As I said earlier, three.js is great, but it’s optimized as a project towards being easy to understand and easy to work with. This goes against complexity, and complexity unfortunately is inherent in graphics. This means that under the current philosophy of three.js - it is unable to have complex features.

You could extend three.js quite far, you can add features and modify existing behavior, and I think the team has done an incredible job with that. In my experience three.js is getting more and more flexible and extensible every year. That being said - it is still quite rigid. And it has to be, in some sense. Extensibility sacrifices performance, it increases complexity and creates a headache for maintainers.

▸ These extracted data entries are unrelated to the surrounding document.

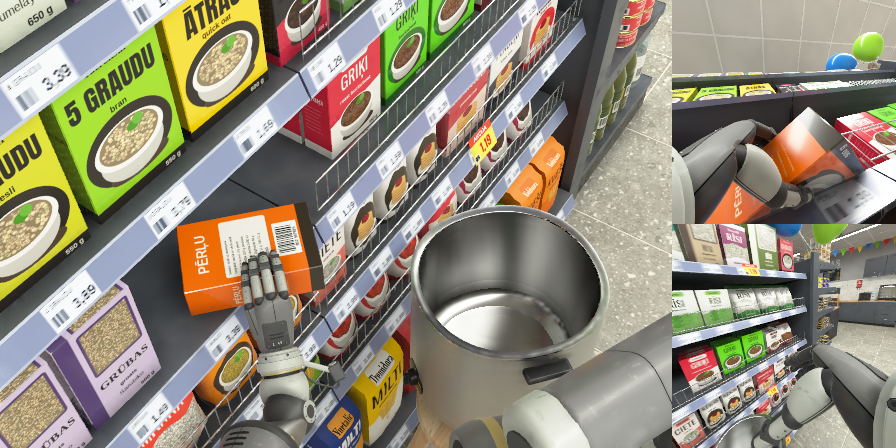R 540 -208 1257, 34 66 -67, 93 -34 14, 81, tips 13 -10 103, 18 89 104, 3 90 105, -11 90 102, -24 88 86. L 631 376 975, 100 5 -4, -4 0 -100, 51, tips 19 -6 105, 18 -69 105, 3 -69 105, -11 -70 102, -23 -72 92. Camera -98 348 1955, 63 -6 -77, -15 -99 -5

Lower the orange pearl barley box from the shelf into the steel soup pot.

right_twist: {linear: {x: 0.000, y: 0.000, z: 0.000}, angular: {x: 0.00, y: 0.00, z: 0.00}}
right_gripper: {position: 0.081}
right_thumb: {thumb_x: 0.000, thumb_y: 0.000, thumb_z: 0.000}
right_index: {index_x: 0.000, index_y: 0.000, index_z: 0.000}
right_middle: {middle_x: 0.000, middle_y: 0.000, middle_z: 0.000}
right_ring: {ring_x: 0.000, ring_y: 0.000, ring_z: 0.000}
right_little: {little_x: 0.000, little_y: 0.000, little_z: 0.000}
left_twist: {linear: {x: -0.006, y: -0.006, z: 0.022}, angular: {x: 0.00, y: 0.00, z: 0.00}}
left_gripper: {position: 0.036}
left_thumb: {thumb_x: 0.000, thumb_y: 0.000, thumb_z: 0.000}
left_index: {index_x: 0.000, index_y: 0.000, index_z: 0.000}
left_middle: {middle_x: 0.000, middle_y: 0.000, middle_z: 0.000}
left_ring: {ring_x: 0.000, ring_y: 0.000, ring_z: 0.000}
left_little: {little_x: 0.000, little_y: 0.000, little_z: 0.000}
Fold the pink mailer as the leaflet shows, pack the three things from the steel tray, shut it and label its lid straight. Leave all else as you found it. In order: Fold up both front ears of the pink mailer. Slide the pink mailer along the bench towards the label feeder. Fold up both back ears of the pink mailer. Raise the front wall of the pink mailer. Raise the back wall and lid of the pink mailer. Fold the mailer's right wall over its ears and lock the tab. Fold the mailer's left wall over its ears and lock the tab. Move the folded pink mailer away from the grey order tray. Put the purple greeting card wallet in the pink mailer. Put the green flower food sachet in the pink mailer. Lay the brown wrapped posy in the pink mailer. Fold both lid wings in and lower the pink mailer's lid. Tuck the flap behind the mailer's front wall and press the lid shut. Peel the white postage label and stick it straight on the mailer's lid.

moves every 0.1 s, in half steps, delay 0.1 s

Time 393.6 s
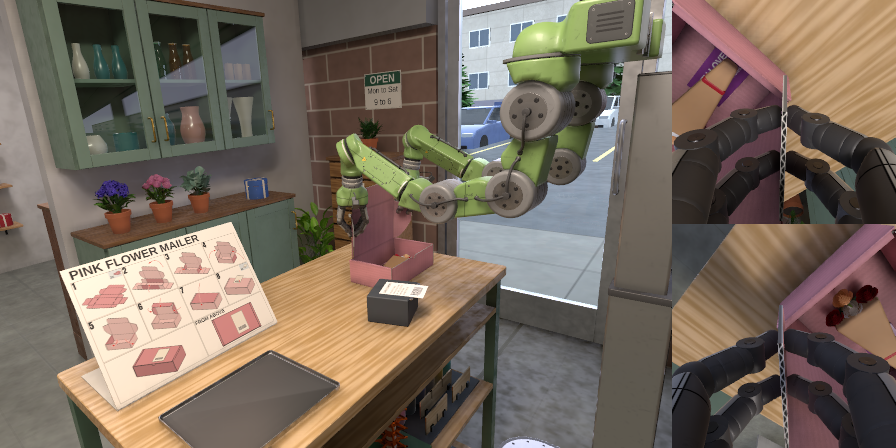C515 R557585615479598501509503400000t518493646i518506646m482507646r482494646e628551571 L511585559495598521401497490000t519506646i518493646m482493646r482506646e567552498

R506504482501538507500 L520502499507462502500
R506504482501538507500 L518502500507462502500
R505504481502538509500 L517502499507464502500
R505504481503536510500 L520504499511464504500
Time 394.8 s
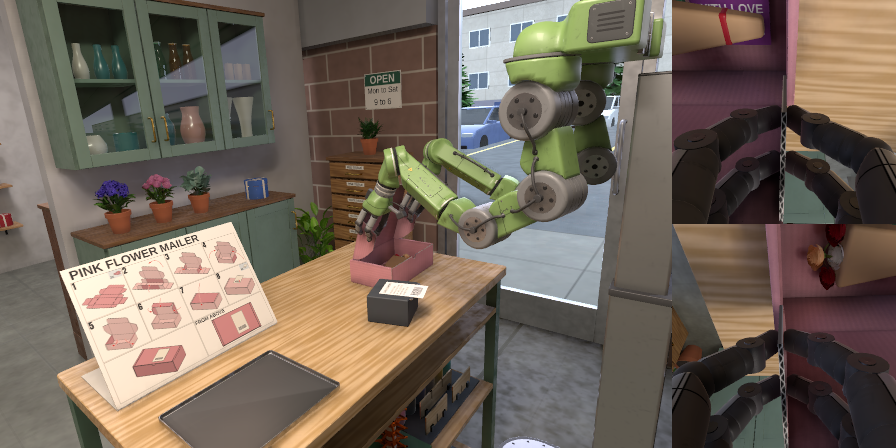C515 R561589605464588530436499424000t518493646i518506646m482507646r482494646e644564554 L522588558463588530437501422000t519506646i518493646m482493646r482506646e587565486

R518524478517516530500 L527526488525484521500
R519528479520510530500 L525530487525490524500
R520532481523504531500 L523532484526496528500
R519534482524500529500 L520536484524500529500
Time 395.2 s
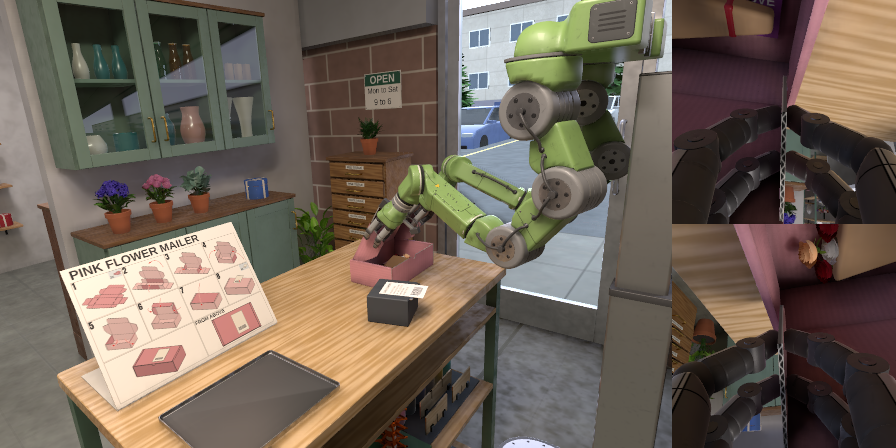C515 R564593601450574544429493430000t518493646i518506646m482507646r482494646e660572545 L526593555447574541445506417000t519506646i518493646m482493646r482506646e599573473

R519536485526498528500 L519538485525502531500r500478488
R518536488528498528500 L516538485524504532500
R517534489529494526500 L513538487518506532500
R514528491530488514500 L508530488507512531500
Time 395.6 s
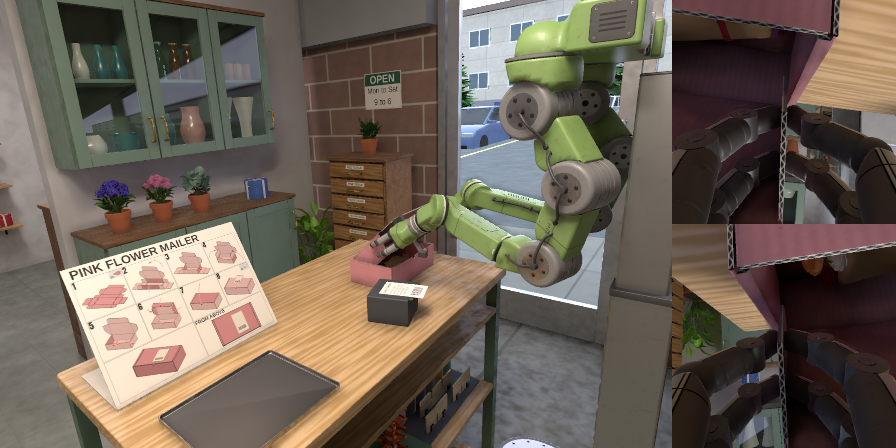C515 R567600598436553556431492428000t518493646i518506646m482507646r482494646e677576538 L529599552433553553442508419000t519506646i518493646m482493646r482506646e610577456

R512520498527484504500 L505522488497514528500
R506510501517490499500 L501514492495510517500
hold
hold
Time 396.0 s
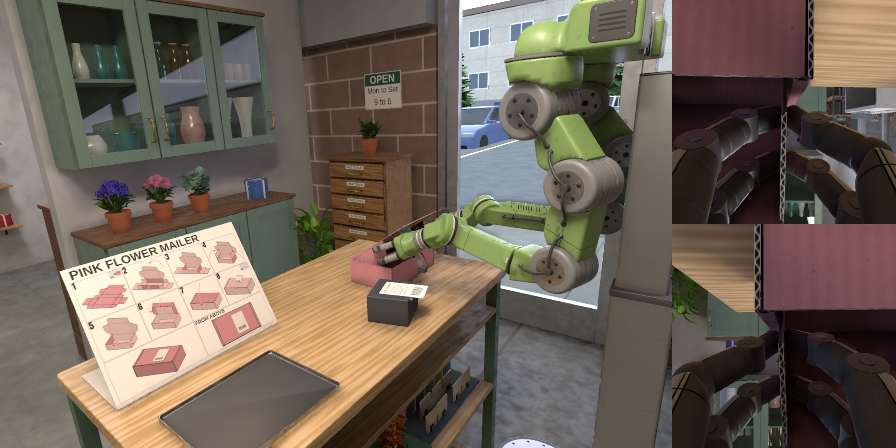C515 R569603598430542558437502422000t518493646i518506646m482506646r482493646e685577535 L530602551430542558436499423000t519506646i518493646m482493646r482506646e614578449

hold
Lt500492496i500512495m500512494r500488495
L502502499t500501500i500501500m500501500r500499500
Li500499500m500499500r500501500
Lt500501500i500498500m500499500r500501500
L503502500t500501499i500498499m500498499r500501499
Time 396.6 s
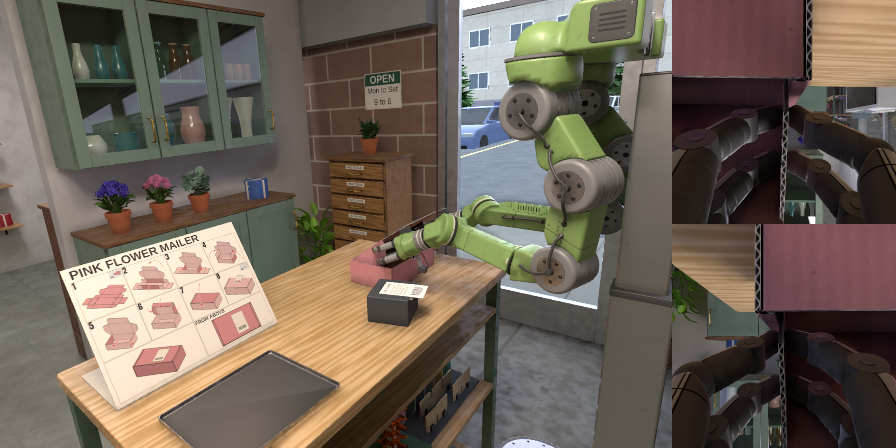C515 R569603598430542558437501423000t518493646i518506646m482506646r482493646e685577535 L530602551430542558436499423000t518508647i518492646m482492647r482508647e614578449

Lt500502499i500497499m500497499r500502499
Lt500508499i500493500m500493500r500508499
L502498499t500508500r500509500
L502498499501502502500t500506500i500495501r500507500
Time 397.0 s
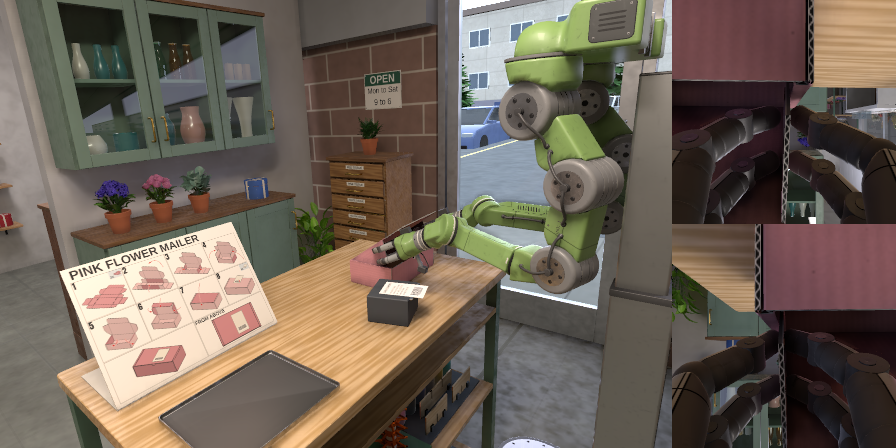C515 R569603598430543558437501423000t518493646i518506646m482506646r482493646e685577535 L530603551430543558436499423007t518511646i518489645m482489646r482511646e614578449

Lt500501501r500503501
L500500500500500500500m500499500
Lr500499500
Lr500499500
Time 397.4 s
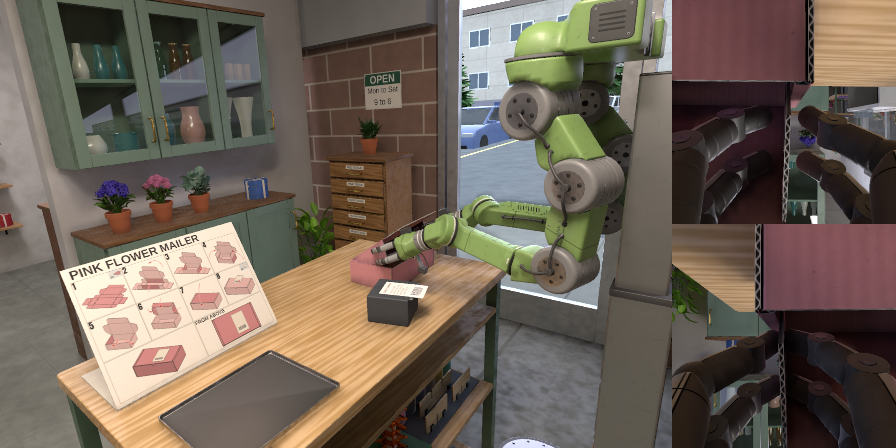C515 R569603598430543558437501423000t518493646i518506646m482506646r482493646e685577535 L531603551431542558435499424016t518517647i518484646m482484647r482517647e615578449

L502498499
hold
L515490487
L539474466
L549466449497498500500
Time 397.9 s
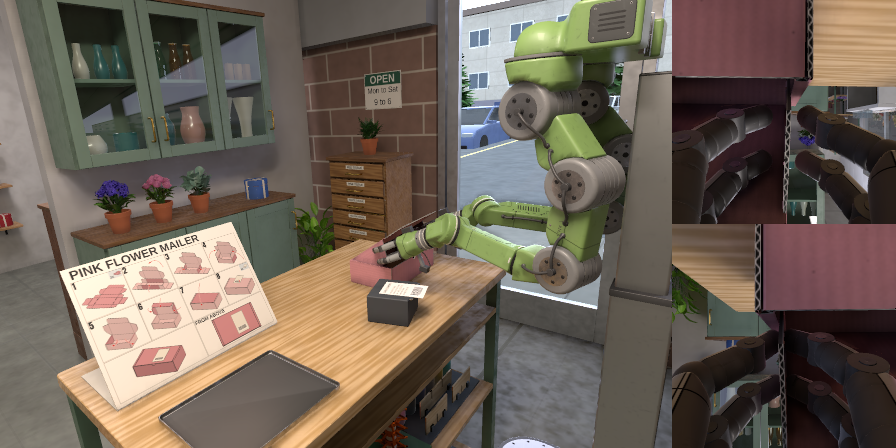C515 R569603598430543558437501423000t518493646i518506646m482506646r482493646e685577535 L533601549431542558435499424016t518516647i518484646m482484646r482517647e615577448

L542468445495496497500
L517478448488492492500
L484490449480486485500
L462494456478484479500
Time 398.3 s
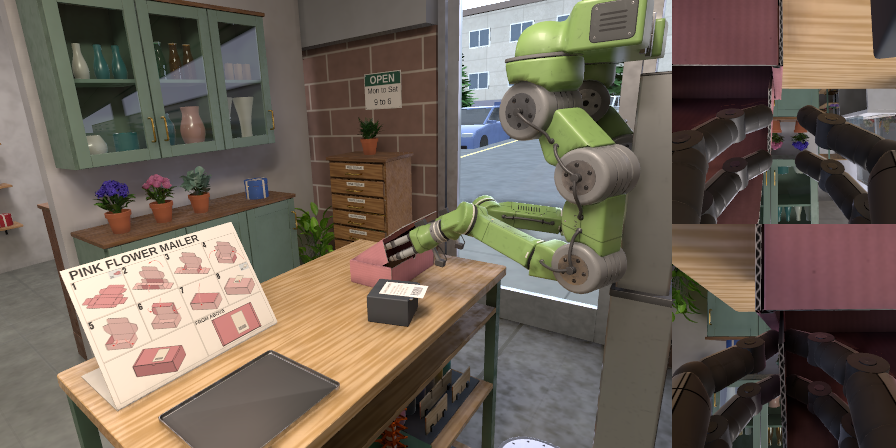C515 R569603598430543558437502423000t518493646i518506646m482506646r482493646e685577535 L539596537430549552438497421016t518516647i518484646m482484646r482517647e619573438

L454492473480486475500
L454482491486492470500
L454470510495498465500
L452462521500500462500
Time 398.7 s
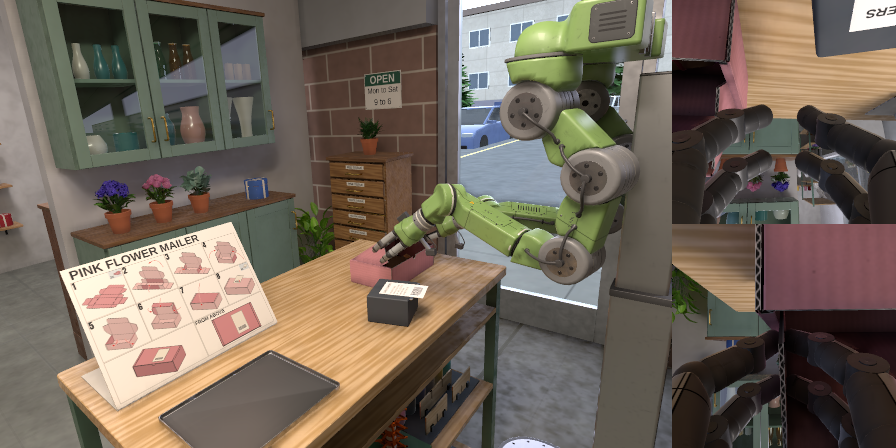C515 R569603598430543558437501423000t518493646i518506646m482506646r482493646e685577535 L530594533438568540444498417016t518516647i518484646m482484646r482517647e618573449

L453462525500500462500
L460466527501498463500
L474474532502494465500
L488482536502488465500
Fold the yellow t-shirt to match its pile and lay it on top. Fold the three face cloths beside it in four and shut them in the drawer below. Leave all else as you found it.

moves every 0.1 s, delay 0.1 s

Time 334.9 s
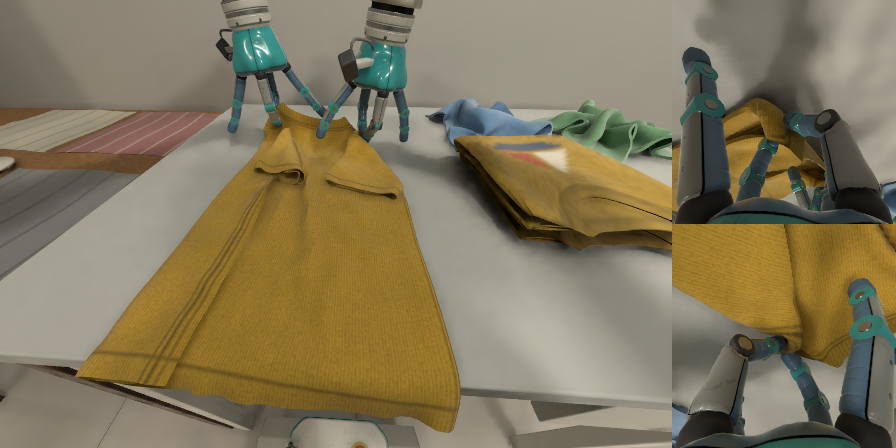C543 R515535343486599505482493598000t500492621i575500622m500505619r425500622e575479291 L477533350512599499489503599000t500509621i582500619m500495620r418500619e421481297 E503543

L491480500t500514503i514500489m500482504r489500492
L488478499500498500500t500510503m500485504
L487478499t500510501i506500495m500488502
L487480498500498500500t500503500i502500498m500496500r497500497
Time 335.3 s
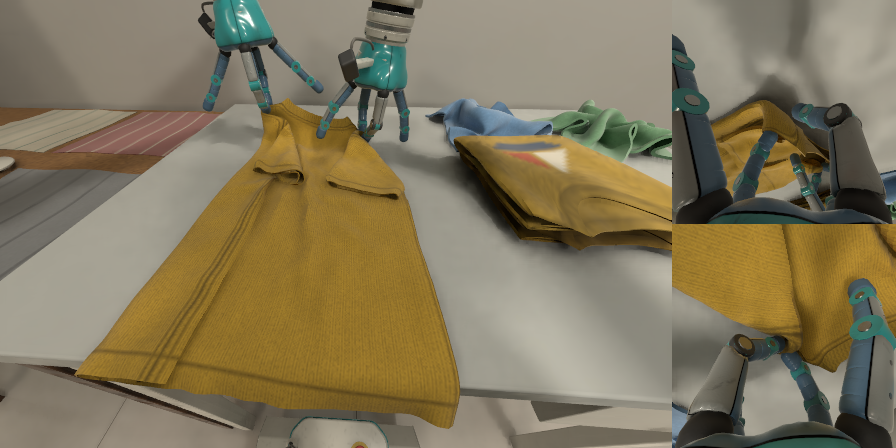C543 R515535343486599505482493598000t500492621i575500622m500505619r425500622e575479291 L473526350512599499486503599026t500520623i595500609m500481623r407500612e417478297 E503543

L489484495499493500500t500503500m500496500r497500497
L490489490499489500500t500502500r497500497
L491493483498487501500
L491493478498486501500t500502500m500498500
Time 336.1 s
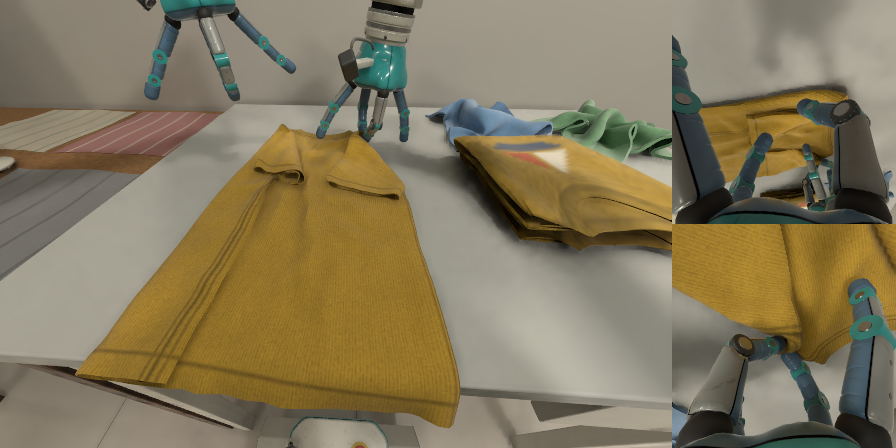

Since 2013 or so, since I got into three.js, I have been extending it, with shaders, with alternative lighting, with simulation systems etc. But I would always run up against the limits of what I am allowed to do.

What is already achieved

GPU draw dispatch

Here’s a scene that blender foundation released, that has 40,765 individual pebbles:

Here’s the same scene in three.js 162:

You’ll notice that it run’s around 9.5 FPS

Here’s another scene that looks pretty bad because of blender export, but it has 118,352 blades of grass and flowers

Here’s Shade:


And here’s three.js again (FPS is 1.5 or so):

Just to re-iterate, no matter how complex your scene is - it’s always O(1) work on the CPU side, all of the actual culling and draw command dispatch happens 100% on the GPU. This means that the only bottle-neck is your GPU, if it can draw 100,000 objects per frame - that’s what you’ll get, if it can do 100,000,000 - you’ll get that instead.

Occlusions culling

Here’s sponza scene:

We can see that culling is doing a good job, there are ~270,000 triangles in the scene, and we’re only drawing ~96,000 in the current view

If we move the camera behind the pillar, we’re not going to see much of the complex geometry in the curtains, the lion head at the back etc:

And thanks to occlusion culling, we’re not drawing those triangles:


We have reduced the amount of work for the GPU by 85%.

The culling is conservative, and it’s heavily based on Activision’s and Epic’s published research, but computationally it’s almost free.

Deferred visibility-based shading

Not too much to say here, visually you can’t see much of a difference. It eliminates over-shading completely. This is huge. Another huge benefit is that there is no material extraneous switching. That is, all pixels on the screen that should be drawn with a particular material are drawn at the same time. Even if they span across multiple separate meshes. Another another benefit is in scenes with high poly-count, where you start running into poor quad utilization in hardware and end up shading texels that are not even drawn due to how shading hardware works.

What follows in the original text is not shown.